Advertisement

Opinion: Obama’s prime-time advantage

Share

This article was originally on a blog post platform and may be missing photos, graphics or links. See About archive blog posts.

TV networks give plenty of free airtime to presidential candidates (at least the ones from the two major parties). They televise their debates. Their news programs frequently cover stump speeches and campaign ads, while soliciting the candidates’ views on big stories. Some networks go even further, offering (short) segments to the major parties’ nominees in the run-up to Election Day. But Barack Obama’s campaign has raised so much money, it can afford to buy more prime-time TV face time. It’s spending an estimated $3 million to secure a half an hour slot -- 8 to 8:30 p.m. Oct. 29 -- on CBS, NBC and Fox. Expect it to drop another million or so to get the same treatment from ABC. (I mean really -- can ABC afford to say no to the guy who may soon choose the next chairman of the Federal Communications Commission?)

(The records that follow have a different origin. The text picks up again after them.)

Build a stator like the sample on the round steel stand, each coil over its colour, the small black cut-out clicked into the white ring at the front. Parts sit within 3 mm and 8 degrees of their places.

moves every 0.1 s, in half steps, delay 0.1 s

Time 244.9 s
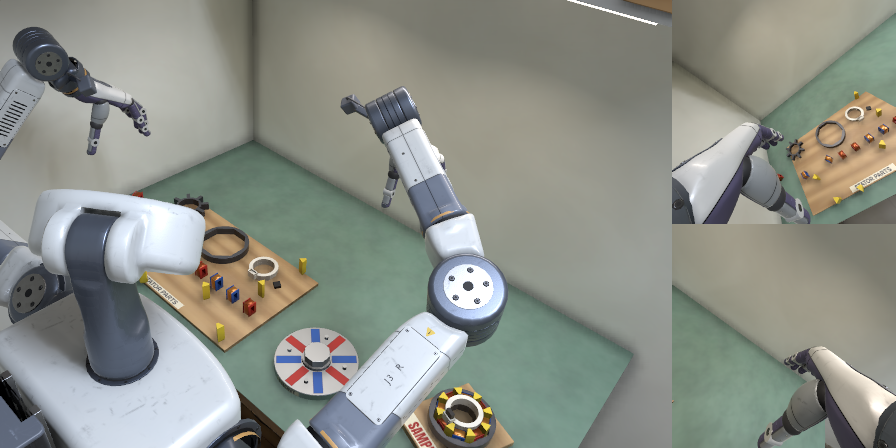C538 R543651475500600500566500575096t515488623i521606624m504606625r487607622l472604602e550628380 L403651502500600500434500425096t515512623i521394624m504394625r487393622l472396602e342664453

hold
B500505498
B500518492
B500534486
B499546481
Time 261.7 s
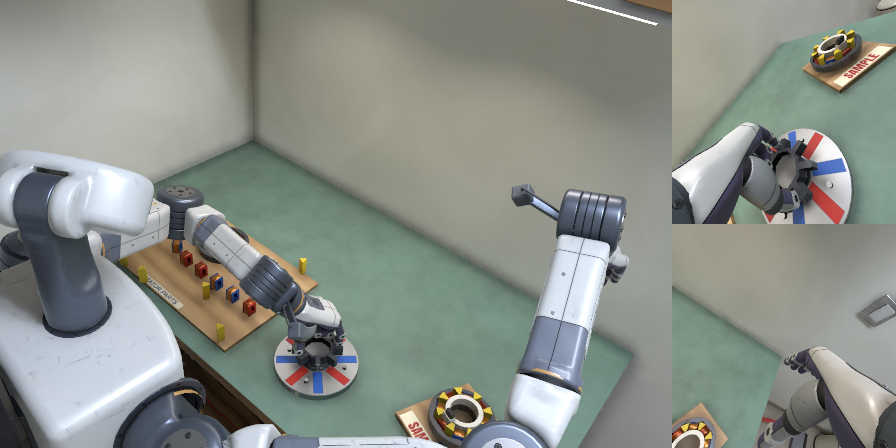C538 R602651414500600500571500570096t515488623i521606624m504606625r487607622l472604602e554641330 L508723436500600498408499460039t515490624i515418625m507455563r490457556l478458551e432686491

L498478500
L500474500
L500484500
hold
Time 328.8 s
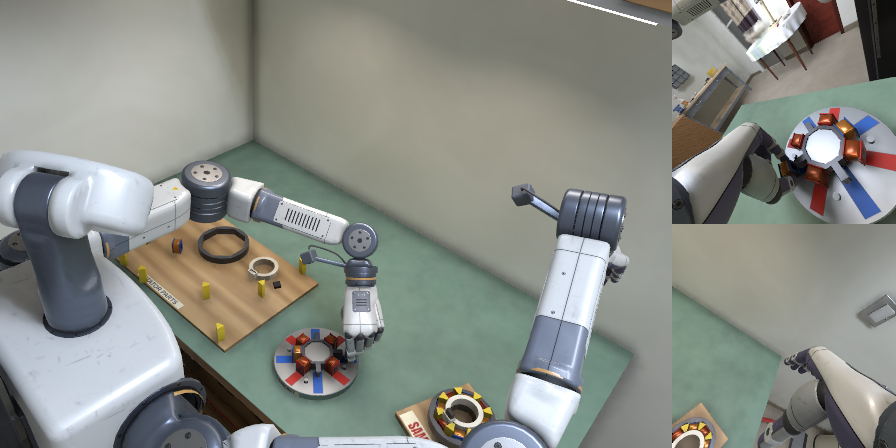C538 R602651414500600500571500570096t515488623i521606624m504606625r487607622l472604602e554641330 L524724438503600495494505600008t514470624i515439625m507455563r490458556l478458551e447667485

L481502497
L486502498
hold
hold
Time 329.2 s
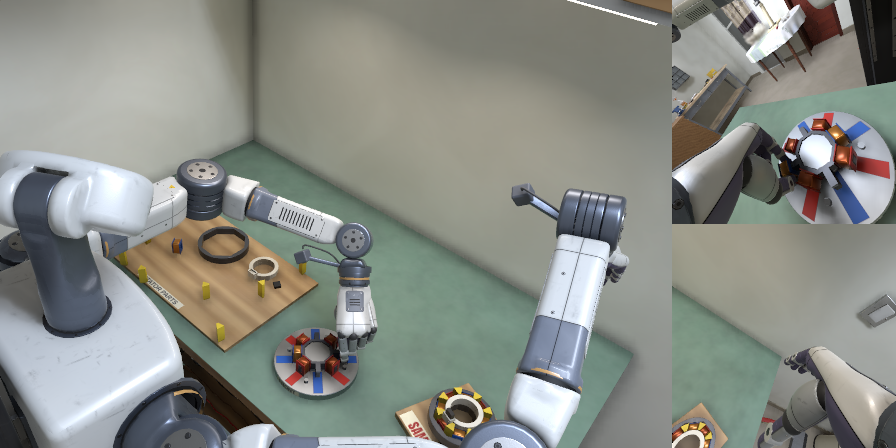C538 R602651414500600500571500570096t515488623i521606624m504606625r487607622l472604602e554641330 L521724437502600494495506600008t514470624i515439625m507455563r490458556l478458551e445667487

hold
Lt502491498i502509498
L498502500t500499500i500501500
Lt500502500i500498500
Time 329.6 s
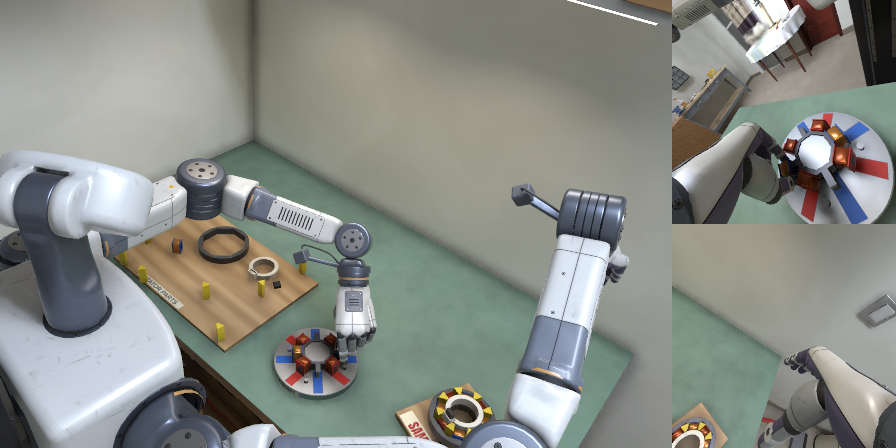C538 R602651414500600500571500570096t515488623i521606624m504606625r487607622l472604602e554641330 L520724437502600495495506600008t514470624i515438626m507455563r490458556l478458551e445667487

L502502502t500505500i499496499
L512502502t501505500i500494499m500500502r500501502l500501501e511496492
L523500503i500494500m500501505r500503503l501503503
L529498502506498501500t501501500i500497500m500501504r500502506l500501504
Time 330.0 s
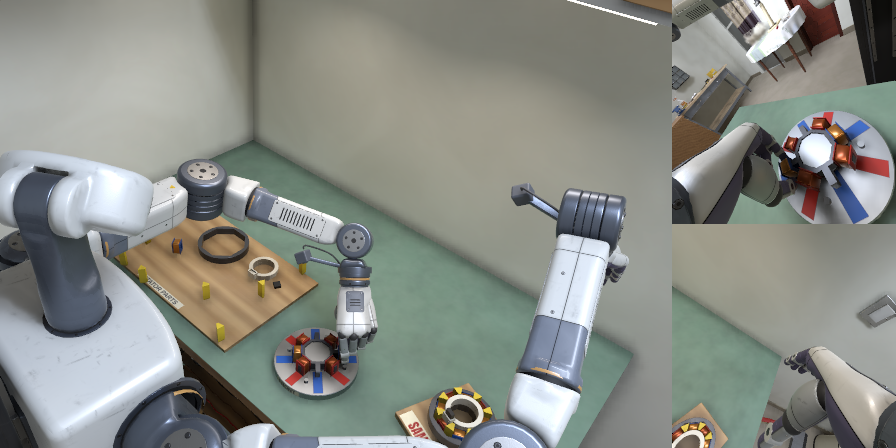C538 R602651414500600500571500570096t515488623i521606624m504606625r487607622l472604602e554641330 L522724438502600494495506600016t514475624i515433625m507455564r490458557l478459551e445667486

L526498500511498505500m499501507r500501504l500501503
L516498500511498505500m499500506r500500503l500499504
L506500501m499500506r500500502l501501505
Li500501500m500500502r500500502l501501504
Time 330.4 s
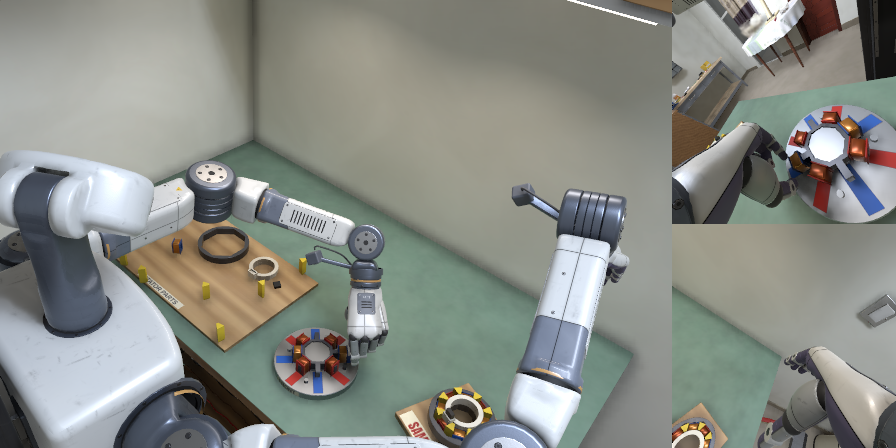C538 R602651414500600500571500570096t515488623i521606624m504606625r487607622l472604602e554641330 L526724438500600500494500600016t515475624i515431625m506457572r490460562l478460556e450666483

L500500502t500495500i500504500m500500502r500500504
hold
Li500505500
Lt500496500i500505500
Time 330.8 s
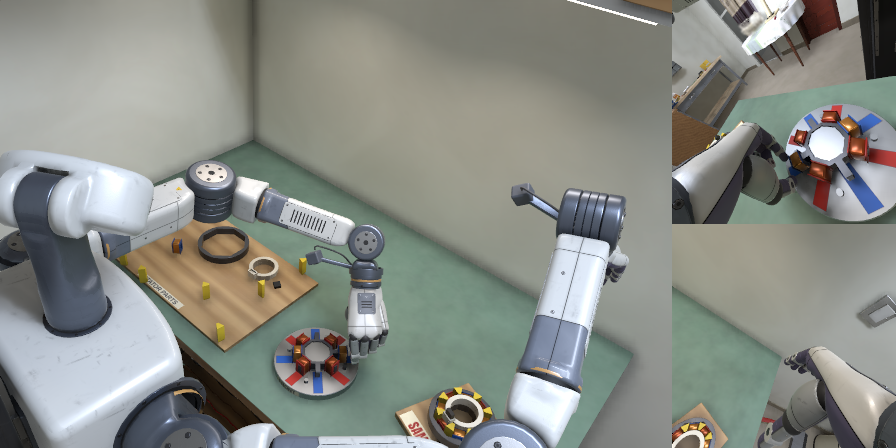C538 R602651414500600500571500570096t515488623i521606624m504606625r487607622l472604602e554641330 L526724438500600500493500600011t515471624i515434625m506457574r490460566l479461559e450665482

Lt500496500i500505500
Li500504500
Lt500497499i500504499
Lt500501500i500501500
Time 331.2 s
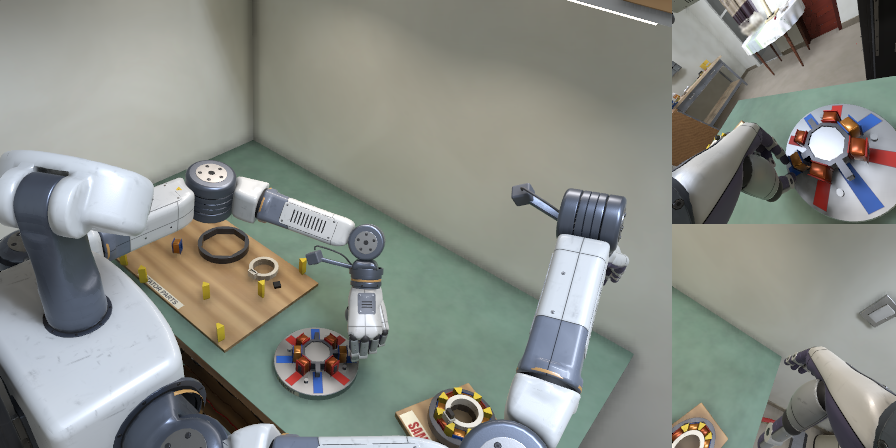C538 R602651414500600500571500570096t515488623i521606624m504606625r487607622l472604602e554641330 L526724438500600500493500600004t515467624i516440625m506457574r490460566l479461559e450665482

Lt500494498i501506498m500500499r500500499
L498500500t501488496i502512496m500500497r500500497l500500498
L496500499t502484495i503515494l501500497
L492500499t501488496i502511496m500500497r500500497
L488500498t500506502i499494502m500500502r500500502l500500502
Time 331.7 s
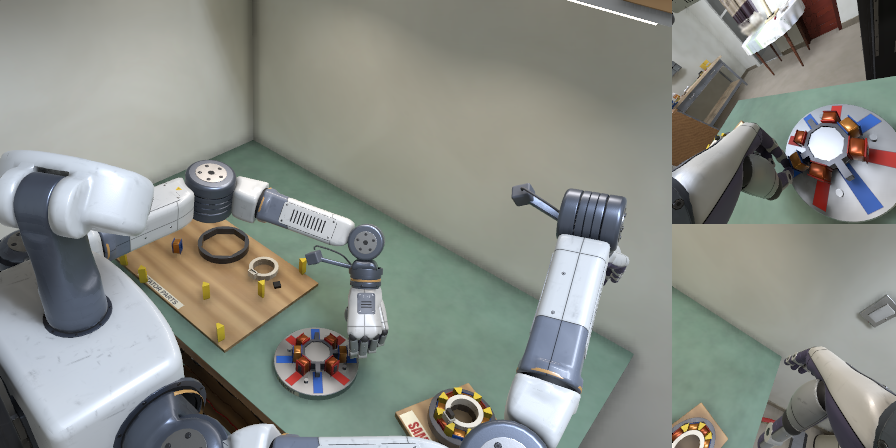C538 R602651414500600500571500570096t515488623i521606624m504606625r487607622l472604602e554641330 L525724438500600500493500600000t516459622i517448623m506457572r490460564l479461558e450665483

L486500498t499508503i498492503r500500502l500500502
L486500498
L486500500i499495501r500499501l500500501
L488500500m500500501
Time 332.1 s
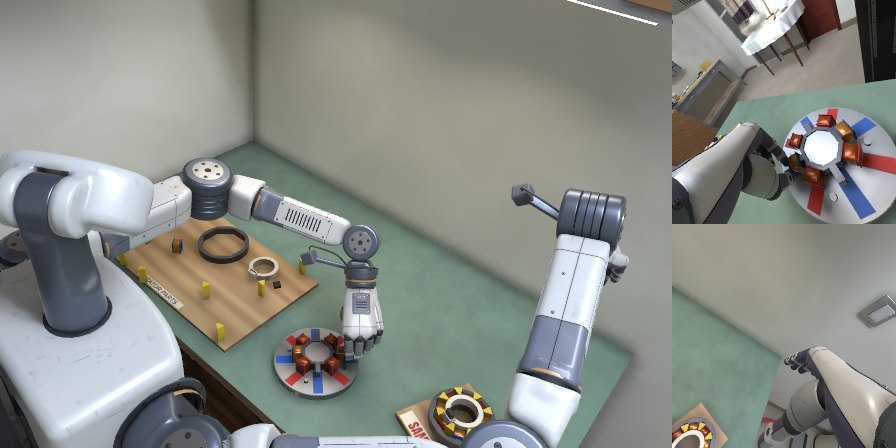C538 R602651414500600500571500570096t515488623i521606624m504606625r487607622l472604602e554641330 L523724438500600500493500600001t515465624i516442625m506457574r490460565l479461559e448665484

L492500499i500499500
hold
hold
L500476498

John McCain’s campaign, meanwhile, is federally funded (by McCain’s choice), so it probably doesn’t have enough cash to do its own TV ‘roadblock’ in the waning days before the election. (In case you’re wondering, the so-called ‘equal time’ provision of federal law requires stations only to make time available to all candidates on equal terms, not to give McCain the same amount of time that Obama bought.) McCain can certainly run as much video as he likes online, where the cost is far lower -- but the audience is much smaller, too.

Advertisement

Which brings us to the point of this windy post: Is Obama’s TV purchase a symptom of a flawed campaign-finance system? I’m discomfited by the idea of one candidate harnessing -- alone -- the country’s most powerful communications medium in the last days of the campaign. Yet it’s happened several times before in the TV era. I’m also uneasy about the idea of using public funds to close the fundraising gap between candidates. Nor do I much care for the idea of forcing broadcasters to give candidates more free airtime to address the public. What do you think?